Sur la base de la revue bibliographique présentée précédemment, nous avons choisi de co-construire ces scénarios, avec des acteurs agissant (à l’échelle locale) directement ou in-directement sur les facteurs qui composent lesdits scénarios. Ces scénarios sont ensuite analysés à l’aide d’un modèle spatialement explicite : SIPPOM-WOSR (Lô-Pelzer et al., 2010a), seul modèle actuellement disponible pour représenter les conséquences de l’organisation spatiale des systèmes de culture sur le phoma du colza. La combinaison d’une approche participative pour la définition de scénarios et l’utilisation d’un modèle numérique pré-existant permettra l’identification de scénarios (réalistes ou

plus exploratoires), imaginés par les acteurs, et l’analyse de leurs effets sur la gestion du phoma du colza et de la durabilité des résistances.

La question principale de recherche se décline en quatre sous-questions, qui seront traitées dans les chapitres suivants (Figure 1.12) :

(1) Comment construire des scénarios de systèmes de culture quantitatifs, dont les hypothèses sont décrites narrativement, à une échelle supraparcellaire, avec des acteurs locaux, pour contrôler le phoma du colza et améliorer la durabilité des résistances variétales ?

(2) Quels sont, parmi les leviers techniques mobilisés dans les scénarios construits localement par les acteurs, les leviers les plus importants pour la gestion du phoma du colza et des résistances ?

(3) Comment la spatialisation des pratiques joue sur l’impact de ces leviers pour la gestion du phoma et des résistances ?

(4) Quelles échelles et règles spatiales (d’isolement) et/ou temporelles d’organisation des systèmes de culture, sont pertinentes pour une meilleure gestion du phoma et des résistances?

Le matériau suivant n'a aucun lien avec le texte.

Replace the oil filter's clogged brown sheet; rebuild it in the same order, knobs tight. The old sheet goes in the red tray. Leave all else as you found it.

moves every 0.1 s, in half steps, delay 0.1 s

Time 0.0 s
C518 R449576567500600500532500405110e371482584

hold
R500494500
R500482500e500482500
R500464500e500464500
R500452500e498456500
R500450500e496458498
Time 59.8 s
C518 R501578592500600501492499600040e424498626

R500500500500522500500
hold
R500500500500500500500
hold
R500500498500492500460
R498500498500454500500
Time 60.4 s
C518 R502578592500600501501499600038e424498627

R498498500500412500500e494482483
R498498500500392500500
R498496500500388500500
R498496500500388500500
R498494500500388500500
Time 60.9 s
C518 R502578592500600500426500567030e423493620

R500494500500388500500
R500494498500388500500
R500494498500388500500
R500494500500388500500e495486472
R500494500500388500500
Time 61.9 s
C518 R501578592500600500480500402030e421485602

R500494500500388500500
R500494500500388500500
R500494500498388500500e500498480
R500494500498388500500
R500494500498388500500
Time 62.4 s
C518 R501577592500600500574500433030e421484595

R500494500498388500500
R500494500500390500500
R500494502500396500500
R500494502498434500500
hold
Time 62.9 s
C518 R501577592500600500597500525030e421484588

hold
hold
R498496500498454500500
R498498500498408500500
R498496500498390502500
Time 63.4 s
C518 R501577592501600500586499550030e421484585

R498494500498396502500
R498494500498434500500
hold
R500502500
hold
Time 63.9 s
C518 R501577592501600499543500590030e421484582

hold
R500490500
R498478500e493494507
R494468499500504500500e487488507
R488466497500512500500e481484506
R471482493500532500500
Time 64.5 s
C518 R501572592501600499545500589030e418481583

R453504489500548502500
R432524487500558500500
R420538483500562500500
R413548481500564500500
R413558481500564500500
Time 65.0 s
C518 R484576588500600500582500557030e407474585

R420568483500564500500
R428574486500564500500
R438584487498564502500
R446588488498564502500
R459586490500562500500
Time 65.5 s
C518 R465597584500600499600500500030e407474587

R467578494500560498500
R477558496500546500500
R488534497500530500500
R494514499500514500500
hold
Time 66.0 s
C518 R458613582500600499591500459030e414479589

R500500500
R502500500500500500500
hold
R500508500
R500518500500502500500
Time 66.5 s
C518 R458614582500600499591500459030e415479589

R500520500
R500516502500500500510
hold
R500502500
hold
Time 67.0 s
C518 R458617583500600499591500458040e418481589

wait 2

Le manuscrit est structuré en cinq chapitres, les chapitres de résultats s’appuyant sur deux articles soumis (Chapitres 3 et 4) et un article en projet (Chapitre 5). Le deuxième chapitre présente les matériels et méthodes utilisés dans cette étude: le modèle d’évaluation des scénarios (SIPPOM- WOSR), les caractéristiques des terrains d’étude et les types d’analyses statistiques réalisées. Le troisième chapitre présente la méthode de construction des scénarios participatifs quantitatifs d’organisation des systèmes de culture proposée et son application dans les deux terrains d’étude. Le quatrième chapitre présente l’évaluation de ces scénarios sur la gestion du phoma du colza. Le cinquième chapitre étudie l’effet de l’échelle spatiale sur le contournement de la résistance, et explore l’effet de règles spatiales et temporelles sur la gestion du phoma du colza et des résistances. Finalement, le sixième chapitre présente une discussion générale sur la méthode utilisée pour la construction des scénarios et sur les résultats des chapitres 3, 4 et 5.